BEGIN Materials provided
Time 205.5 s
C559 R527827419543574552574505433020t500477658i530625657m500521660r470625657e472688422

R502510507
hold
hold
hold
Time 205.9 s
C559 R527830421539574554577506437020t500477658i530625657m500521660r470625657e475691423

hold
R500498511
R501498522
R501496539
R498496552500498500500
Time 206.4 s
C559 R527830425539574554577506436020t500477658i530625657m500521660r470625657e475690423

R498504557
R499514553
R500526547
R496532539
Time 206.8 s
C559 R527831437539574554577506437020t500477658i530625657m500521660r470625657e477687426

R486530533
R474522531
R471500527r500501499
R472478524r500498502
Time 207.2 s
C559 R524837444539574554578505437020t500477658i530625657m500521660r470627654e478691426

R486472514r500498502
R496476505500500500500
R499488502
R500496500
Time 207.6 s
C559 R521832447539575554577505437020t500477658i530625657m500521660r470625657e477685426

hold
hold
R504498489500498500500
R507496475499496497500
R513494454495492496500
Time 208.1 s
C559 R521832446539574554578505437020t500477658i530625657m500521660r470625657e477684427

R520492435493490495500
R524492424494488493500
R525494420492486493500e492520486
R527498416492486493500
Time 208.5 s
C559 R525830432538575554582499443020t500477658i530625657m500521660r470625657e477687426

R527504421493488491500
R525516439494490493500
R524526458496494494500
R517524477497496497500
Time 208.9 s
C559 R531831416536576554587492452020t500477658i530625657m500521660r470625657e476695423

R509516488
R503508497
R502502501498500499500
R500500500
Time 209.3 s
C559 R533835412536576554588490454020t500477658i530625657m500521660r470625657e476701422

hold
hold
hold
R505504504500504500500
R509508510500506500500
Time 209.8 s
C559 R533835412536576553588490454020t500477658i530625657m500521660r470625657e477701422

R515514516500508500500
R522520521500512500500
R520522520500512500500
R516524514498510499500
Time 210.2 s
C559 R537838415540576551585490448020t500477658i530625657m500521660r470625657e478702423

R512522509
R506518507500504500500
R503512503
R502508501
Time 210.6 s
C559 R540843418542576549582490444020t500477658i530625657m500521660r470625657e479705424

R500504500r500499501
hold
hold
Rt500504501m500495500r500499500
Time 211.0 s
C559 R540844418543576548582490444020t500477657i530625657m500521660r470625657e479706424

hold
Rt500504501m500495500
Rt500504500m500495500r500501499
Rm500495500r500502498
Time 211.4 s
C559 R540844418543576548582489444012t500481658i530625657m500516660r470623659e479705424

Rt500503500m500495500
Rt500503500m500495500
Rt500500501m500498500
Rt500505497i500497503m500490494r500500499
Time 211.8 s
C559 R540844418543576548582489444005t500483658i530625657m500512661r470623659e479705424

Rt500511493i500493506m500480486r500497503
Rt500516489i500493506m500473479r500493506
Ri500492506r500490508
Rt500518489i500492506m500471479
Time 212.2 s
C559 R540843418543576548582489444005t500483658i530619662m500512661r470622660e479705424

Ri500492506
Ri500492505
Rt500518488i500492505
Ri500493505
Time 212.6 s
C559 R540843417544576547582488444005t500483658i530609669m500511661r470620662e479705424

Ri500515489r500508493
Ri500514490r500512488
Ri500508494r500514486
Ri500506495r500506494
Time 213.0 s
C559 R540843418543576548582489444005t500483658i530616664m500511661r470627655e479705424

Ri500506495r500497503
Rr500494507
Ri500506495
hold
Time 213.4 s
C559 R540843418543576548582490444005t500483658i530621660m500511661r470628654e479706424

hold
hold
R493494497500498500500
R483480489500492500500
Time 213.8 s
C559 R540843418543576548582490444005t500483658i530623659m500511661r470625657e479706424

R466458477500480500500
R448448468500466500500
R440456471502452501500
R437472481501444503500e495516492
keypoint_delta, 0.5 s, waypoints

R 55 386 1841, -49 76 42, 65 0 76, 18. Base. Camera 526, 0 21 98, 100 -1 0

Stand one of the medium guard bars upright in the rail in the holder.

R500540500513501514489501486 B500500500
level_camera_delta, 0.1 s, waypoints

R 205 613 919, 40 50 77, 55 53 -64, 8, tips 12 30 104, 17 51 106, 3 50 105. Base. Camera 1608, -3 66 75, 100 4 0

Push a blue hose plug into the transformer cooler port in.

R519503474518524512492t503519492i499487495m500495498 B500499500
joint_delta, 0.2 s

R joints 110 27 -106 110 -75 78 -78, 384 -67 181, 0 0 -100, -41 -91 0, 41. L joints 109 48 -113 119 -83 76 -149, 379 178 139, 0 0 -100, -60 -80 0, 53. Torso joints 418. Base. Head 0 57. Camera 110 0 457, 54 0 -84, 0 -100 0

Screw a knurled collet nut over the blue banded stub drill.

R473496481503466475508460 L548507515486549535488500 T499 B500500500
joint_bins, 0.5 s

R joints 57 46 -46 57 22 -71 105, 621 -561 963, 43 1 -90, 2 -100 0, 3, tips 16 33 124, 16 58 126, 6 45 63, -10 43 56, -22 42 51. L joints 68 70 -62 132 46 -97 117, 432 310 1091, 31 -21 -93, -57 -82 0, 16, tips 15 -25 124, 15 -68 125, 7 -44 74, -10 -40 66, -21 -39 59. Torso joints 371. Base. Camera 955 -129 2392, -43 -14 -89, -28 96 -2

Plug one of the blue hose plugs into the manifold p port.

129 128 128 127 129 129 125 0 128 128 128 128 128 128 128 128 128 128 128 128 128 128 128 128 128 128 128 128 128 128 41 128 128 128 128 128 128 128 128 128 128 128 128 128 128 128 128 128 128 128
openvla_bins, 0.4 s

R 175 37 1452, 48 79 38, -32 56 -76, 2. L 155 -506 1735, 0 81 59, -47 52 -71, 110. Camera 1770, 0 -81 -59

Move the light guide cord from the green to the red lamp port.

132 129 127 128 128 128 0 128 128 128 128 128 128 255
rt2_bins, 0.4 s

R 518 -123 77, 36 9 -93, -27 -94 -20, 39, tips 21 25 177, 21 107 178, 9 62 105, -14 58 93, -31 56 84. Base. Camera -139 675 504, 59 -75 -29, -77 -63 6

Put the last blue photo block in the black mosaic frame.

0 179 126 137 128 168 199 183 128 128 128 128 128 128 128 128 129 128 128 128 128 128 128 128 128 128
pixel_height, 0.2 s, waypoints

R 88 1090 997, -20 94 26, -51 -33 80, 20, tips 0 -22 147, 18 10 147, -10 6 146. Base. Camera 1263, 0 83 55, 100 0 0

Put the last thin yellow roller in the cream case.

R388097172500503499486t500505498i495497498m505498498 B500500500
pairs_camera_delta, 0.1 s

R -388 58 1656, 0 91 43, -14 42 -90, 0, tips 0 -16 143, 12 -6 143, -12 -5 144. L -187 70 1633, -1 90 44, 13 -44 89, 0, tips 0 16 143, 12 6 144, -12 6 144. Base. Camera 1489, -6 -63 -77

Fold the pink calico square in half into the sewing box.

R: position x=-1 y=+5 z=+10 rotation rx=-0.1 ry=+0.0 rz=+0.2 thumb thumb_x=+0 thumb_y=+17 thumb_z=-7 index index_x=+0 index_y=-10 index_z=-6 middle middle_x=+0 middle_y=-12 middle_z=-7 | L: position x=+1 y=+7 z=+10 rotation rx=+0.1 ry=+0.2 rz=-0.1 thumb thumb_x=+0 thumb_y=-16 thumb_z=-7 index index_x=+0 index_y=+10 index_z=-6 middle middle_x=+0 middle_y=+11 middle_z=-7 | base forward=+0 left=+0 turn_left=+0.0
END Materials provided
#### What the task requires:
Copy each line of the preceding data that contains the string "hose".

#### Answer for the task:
Push a blue hose plug into the transformer cooler port in.
Plug one of the blue hose plugs into the manifold p port.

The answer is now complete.